Think of the termination as running two clocks. The notice clock runs against the principal before the end; the one-year clock runs against the agent after it. A principal that watches only the first, and an agent that watches only the second, each risk an avoidable and expensive mistake.

Notice periods for an indefinite-term commercial agency

Where the agency is of indefinite duration, either party may end it on notice, save in the case of a serious breach ("faute grave") or force majeure. Article L 134-11 fixes the minimum notice by the age of the contract: one month for a termination in the first year, two months in the second year, and three months in the third year and beyond. Unless the parties agree otherwise, the notice period ends at the end of a calendar month.

Year 1
Year one — one month
A termination in the first year of the contract requires one month's notice, ending at the end of a calendar month.
Year 2
Year two — two months
A termination in the second year requires two months' notice.
Year 3+
Year three and beyond — three months
The three-month period applies once the third year has begun, not once it has been completed (Cour de cassation, chambre commerciale, 2 November 2011, no. 10-22.859).

The timing detail in year three is a recurring trap. A principal that assumes three months' notice is due only after three full years have run will give too little notice if it terminates during the third year, because the case law fixes the three-month period from the moment the third year has begun. When in doubt in the early years, the safer course is to give the longer notice.

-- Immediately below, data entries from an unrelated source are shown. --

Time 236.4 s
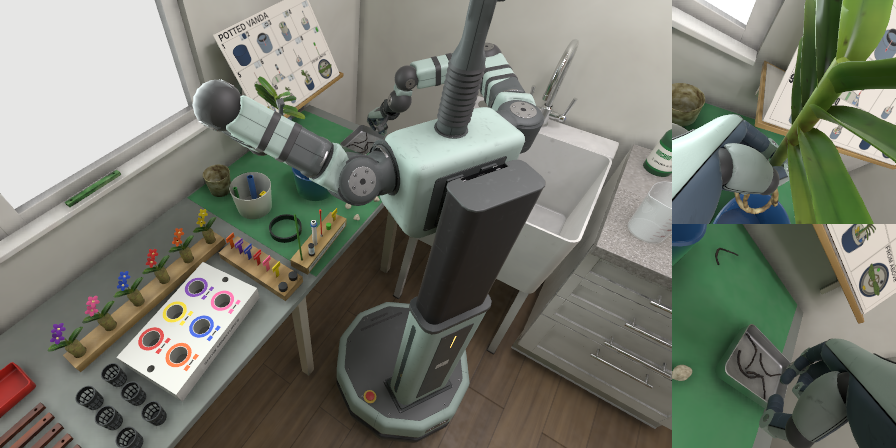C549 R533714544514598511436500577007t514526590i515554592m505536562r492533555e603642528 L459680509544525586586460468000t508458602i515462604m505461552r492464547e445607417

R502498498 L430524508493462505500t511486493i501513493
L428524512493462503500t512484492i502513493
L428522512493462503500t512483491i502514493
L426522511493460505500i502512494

The notice period is not an empty formality: during its currency the agency contract continues in full, and the agent goes on performing its mandate and earning its commission. The purpose of the notice is to give each side time to reorganise — the agent to seek out replacement principals and redeploy the goodwill it has built, the principal to arrange for the succession of the representation — while the flow of business, and of commission, is maintained until the term expires. A principal that removes the agent's portfolio, redirects its customers, or stops passing on orders during the notice deprives the notice of its object and exposes itself to a claim for the resulting loss, over and above any shortfall in the length of the notice itself.

The notice runs from the date on which the termination is notified to the agent, and the parties are held to their reciprocal obligations throughout. It follows that a termination "with immediate effect" that is not justified by a serious breach ("faute grave") or force majeure does not dispense the principal from the notice; it simply converts the missing notice into a debt, measured by what the agent would have earned had the notice been served in the ordinary way.

How the notice period is calculated and what cannot be changed

Several rules frame the statutory notice, and all of them protect the agent.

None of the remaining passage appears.